低温加熱型たばこのコンセプト(クリックで拡大) 出典:JT

 商品化に向けて動き出した同社だったが、そこには多くの苦労があったという。プルーム・テックのプロトタイプ1号は「手のひらサイズで交流電源を使っていたため電源ケーブルでコンセントとつながっていた」(同氏)。

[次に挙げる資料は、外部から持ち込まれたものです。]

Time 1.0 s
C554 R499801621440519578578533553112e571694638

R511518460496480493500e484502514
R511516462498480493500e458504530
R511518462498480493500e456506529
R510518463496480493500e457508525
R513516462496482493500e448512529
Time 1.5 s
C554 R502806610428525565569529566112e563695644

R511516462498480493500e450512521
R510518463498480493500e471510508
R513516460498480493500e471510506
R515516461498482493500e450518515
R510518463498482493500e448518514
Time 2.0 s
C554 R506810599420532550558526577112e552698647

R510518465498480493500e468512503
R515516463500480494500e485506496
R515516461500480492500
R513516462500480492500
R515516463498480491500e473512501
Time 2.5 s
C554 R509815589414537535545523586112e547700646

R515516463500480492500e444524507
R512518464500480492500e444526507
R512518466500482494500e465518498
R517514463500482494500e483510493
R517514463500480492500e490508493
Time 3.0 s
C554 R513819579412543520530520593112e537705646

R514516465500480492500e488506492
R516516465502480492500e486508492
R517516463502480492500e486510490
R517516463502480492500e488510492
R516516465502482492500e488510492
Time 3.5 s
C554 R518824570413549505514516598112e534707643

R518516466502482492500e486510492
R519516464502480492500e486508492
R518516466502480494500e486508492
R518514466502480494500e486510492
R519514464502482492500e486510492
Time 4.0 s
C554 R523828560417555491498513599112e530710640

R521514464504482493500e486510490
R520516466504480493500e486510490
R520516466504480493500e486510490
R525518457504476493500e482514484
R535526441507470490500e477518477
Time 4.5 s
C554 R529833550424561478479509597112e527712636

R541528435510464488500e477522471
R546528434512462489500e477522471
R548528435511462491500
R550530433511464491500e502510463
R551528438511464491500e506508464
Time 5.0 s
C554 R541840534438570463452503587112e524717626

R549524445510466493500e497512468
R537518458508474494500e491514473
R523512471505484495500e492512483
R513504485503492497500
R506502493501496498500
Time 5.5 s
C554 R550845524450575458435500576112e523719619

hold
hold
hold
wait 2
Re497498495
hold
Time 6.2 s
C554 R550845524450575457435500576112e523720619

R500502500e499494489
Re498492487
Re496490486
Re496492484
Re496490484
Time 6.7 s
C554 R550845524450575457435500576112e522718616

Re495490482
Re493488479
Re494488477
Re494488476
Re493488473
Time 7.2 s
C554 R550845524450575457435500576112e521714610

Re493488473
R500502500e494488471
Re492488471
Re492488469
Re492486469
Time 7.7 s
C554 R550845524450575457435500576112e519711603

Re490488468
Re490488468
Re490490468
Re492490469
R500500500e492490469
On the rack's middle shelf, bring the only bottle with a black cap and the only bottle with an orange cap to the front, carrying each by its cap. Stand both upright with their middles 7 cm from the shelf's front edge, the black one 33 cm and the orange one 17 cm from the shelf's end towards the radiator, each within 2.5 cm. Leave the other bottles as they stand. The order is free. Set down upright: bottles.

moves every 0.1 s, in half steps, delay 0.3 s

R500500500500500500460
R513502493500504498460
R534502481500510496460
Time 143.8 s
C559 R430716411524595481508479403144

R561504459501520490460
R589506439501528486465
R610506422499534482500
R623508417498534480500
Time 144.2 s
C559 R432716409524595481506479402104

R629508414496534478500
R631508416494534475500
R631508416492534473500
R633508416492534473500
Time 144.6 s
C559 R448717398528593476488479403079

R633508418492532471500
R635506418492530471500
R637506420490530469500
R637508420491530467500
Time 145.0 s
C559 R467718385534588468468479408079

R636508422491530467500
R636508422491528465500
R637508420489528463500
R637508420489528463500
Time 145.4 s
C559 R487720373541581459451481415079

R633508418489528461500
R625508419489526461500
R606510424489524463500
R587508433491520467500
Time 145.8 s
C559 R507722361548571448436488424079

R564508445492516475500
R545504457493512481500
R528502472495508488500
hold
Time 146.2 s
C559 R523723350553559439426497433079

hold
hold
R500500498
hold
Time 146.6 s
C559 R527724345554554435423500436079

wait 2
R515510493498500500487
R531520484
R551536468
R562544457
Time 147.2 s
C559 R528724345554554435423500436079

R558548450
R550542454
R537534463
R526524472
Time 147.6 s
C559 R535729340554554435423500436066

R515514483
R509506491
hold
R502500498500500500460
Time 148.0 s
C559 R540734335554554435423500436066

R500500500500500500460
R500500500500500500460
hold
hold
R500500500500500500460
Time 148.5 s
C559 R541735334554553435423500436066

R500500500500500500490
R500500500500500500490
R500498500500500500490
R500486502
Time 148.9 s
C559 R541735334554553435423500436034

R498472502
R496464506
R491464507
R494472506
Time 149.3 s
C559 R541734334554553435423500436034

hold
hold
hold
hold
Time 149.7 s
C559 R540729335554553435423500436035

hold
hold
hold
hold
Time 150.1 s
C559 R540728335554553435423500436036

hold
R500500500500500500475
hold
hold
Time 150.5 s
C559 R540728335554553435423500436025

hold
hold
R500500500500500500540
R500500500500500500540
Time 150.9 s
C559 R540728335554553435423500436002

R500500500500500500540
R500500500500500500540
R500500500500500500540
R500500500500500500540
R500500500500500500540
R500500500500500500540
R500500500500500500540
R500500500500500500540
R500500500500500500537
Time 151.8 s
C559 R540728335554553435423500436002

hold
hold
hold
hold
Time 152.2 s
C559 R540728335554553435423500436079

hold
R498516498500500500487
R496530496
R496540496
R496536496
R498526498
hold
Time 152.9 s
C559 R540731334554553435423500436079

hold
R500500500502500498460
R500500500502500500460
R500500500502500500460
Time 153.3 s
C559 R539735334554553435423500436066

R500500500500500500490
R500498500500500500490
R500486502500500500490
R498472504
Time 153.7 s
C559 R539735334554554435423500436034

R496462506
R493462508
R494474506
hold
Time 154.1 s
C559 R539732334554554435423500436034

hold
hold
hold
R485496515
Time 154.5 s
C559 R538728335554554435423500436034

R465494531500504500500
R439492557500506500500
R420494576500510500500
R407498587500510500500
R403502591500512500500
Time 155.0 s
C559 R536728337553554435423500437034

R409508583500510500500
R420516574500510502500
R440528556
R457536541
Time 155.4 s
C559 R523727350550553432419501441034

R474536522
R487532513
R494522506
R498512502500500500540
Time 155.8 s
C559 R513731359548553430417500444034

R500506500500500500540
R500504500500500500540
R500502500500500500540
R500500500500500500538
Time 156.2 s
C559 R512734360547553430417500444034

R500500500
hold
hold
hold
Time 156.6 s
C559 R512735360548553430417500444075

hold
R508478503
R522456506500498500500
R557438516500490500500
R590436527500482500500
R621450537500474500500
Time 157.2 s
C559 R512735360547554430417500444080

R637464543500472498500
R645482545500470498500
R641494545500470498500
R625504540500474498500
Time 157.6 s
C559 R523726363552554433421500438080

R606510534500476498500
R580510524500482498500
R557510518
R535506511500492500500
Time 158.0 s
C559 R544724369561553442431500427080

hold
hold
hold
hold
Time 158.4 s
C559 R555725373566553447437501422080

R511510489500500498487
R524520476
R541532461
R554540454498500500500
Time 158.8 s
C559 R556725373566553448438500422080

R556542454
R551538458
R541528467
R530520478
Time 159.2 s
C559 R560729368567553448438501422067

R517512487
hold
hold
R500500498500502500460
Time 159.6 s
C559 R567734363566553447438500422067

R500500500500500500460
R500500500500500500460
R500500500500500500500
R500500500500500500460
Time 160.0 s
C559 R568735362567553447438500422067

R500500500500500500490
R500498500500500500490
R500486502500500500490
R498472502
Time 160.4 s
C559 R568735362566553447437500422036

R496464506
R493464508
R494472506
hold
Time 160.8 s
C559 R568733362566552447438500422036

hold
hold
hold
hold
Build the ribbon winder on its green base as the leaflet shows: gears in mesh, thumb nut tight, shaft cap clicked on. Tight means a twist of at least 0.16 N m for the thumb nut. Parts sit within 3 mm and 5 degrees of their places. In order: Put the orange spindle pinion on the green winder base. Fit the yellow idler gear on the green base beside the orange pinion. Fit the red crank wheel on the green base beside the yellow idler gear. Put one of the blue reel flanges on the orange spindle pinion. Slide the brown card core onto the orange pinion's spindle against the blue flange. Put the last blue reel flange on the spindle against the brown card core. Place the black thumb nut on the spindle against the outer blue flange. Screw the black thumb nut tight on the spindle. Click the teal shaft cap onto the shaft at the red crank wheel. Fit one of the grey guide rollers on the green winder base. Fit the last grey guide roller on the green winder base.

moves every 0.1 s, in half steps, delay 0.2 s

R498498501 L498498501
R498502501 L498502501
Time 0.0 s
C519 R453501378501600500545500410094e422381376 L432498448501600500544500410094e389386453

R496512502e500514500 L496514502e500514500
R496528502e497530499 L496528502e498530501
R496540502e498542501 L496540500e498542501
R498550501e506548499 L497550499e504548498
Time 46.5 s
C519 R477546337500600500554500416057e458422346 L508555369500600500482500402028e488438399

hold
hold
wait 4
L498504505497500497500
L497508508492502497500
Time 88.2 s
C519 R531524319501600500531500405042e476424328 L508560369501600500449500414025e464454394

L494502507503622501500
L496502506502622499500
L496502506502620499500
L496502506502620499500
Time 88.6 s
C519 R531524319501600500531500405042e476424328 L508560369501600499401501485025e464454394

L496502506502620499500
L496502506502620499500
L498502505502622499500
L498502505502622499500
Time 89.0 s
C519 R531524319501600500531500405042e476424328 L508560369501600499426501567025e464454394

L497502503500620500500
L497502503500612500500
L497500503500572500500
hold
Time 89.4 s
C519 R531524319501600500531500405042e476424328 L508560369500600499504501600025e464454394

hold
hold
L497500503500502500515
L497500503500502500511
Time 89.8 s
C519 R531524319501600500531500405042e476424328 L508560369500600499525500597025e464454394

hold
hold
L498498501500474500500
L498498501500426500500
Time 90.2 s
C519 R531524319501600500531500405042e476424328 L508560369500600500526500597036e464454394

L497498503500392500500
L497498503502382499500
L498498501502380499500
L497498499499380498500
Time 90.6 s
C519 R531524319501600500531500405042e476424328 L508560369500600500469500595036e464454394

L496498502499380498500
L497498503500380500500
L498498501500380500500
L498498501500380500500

 商品化に向けて筐体をコンパクトサイズにまとめ、使いやすいデザインとすることが課題だったが、バッテリーを含めた機構や部品の自社設計によりこの課題を解決した。また、たばこの味わい面では、たばこカプセルに詰める顆粒を多孔質化したことや、カートリッジ内のリキッド成分を香味が引き立つように研究を重ねたとする。

左:プルーム・テックのプロトタイプ1号 右:たばこの顆粒原料とリキッド(クリックで拡大) 出典:JT

 そうして開発されたプルーム・テックだが、市場からは「吸いごたえに課題がある」(山田氏)との反応が多かった。同氏は「正直に言うとプルーム・テックの設計は(タール含有量)1mgの紙巻きたばこに相当する吸いごたえを狙ったものだったから」と語る。プルーム・テック・プラスはこのような市場の声を受けて開発され、「たばこ葉、べーパー量、バッテリーを全て増量した。タール数の感覚値は5〜6mgほど」の吸いごたえを実現した。また、より高い吸いごたえを求める消費者向けに、高温加熱型のプルーム・エスの提供も行っている。


プルーム・テック・プラスのコンセプト(クリックで拡大) 出典:JT

 山田氏はプルーム・テックの製品展開について「まだまだ発展途上だと考えている」と語り、製品ラインアップ拡大の方針を示した。また、「たばこを吸う人と吸わない人の共存について、色々な考え方もあるだろう。さまざまな要望に応えるべく、ひとときを大事にするために頑張っていきたい」と決意を示した。